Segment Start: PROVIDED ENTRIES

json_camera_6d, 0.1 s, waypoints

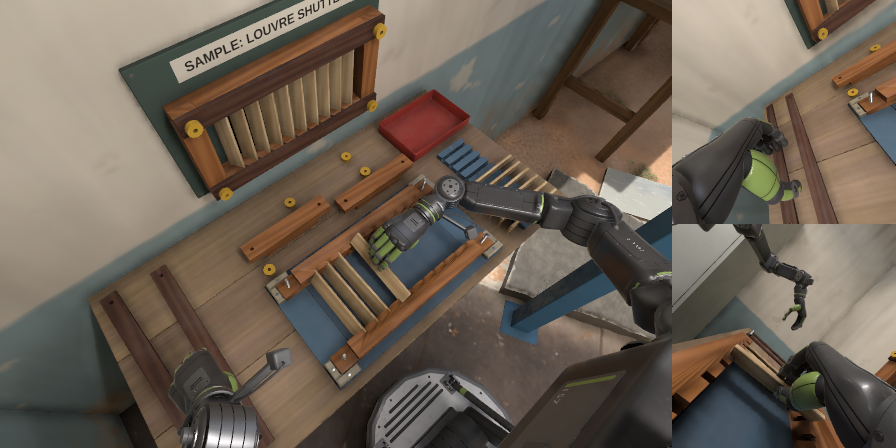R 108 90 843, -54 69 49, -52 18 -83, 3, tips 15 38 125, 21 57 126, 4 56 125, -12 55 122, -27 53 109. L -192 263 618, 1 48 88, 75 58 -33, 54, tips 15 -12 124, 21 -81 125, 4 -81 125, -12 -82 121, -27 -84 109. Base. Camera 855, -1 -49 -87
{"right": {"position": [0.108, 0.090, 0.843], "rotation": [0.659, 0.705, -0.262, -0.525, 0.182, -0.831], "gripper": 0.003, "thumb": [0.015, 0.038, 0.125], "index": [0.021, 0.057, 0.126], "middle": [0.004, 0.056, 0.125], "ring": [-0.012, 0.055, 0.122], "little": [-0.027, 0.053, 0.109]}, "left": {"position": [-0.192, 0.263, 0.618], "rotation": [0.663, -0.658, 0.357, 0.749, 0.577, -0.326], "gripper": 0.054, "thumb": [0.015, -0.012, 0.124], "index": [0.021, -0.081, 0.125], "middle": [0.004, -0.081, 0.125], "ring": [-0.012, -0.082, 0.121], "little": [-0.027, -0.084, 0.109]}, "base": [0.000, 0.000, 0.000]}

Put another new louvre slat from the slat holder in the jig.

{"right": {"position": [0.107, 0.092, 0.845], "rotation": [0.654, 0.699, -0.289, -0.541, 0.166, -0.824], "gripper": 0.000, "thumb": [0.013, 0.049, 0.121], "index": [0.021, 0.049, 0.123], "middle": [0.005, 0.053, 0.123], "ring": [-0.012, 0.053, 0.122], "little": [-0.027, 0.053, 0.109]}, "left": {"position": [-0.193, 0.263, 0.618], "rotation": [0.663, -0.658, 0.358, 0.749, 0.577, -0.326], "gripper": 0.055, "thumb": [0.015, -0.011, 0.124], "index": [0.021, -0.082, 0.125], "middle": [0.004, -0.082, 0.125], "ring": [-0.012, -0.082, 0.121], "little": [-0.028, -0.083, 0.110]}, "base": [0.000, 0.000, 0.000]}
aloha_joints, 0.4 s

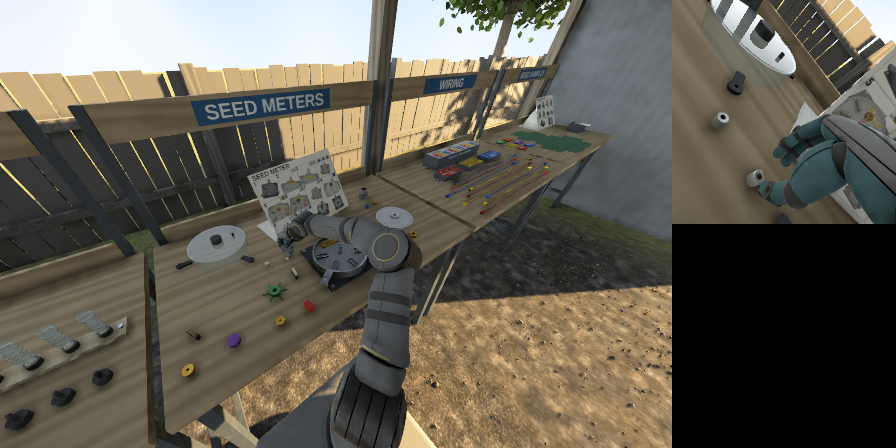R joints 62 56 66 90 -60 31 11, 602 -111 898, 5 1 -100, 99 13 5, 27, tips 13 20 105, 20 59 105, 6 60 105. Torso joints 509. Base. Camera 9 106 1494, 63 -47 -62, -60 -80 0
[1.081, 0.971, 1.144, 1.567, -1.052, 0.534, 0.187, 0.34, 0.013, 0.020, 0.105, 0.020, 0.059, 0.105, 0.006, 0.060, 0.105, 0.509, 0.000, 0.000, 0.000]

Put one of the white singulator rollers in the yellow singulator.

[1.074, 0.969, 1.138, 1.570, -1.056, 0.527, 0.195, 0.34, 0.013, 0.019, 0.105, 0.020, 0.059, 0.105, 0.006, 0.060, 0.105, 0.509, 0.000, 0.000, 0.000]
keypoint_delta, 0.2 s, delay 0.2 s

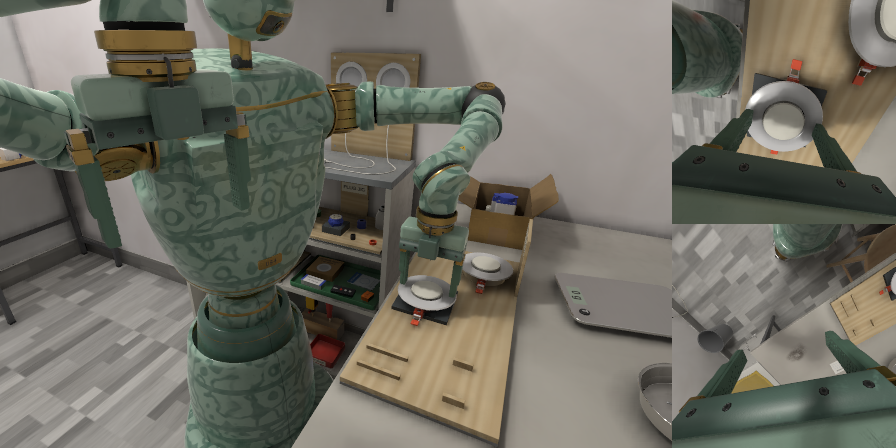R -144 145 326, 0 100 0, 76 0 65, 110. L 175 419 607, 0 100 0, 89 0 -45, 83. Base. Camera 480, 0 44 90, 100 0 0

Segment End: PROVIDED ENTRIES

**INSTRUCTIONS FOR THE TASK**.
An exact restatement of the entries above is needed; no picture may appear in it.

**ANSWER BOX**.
json_camera_6d, 0.1 s, waypoints

R 108 90 843, -54 69 49, -52 18 -83, 3, tips 15 38 125, 21 57 126, 4 56 125, -12 55 122, -27 53 109. L -192 263 618, 1 48 88, 75 58 -33, 54, tips 15 -12 124, 21 -81 125, 4 -81 125, -12 -82 121, -27 -84 109. Base. Camera 855, -1 -49 -87
{"right": {"position": [0.108, 0.090, 0.843], "rotation": [0.659, 0.705, -0.262, -0.525, 0.182, -0.831], "gripper": 0.003, "thumb": [0.015, 0.038, 0.125], "index": [0.021, 0.057, 0.126], "middle": [0.004, 0.056, 0.125], "ring": [-0.012, 0.055, 0.122], "little": [-0.027, 0.053, 0.109]}, "left": {"position": [-0.192, 0.263, 0.618], "rotation": [0.663, -0.658, 0.357, 0.749, 0.577, -0.326], "gripper": 0.054, "thumb": [0.015, -0.012, 0.124], "index": [0.021, -0.081, 0.125], "middle": [0.004, -0.081, 0.125], "ring": [-0.012, -0.082, 0.121], "little": [-0.027, -0.084, 0.109]}, "base": [0.000, 0.000, 0.000]}

Put another new louvre slat from the slat holder in the jig.

{"right": {"position": [0.107, 0.092, 0.845], "rotation": [0.654, 0.699, -0.289, -0.541, 0.166, -0.824], "gripper": 0.000, "thumb": [0.013, 0.049, 0.121], "index": [0.021, 0.049, 0.123], "middle": [0.005, 0.053, 0.123], "ring": [-0.012, 0.053, 0.122], "little": [-0.027, 0.053, 0.109]}, "left": {"position": [-0.193, 0.263, 0.618], "rotation": [0.663, -0.658, 0.358, 0.749, 0.577, -0.326], "gripper": 0.055, "thumb": [0.015, -0.011, 0.124], "index": [0.021, -0.082, 0.125], "middle": [0.004, -0.082, 0.125], "ring": [-0.012, -0.082, 0.121], "little": [-0.028, -0.083, 0.110]}, "base": [0.000, 0.000, 0.000]}
aloha_joints, 0.4 s

R joints 62 56 66 90 -60 31 11, 602 -111 898, 5 1 -100, 99 13 5, 27, tips 13 20 105, 20 59 105, 6 60 105. Torso joints 509. Base. Camera 9 106 1494, 63 -47 -62, -60 -80 0
[1.081, 0.971, 1.144, 1.567, -1.052, 0.534, 0.187, 0.34, 0.013, 0.020, 0.105, 0.020, 0.059, 0.105, 0.006, 0.060, 0.105, 0.509, 0.000, 0.000, 0.000]

Put one of the white singulator rollers in the yellow singulator.

[1.074, 0.969, 1.138, 1.570, -1.056, 0.527, 0.195, 0.34, 0.013, 0.019, 0.105, 0.020, 0.059, 0.105, 0.006, 0.060, 0.105, 0.509, 0.000, 0.000, 0.000]
keypoint_delta, 0.2 s, delay 0.2 s

R -144 145 326, 0 100 0, 76 0 65, 110. L 175 419 607, 0 100 0, 89 0 -45, 83. Base. Camera 480, 0 44 90, 100 0 0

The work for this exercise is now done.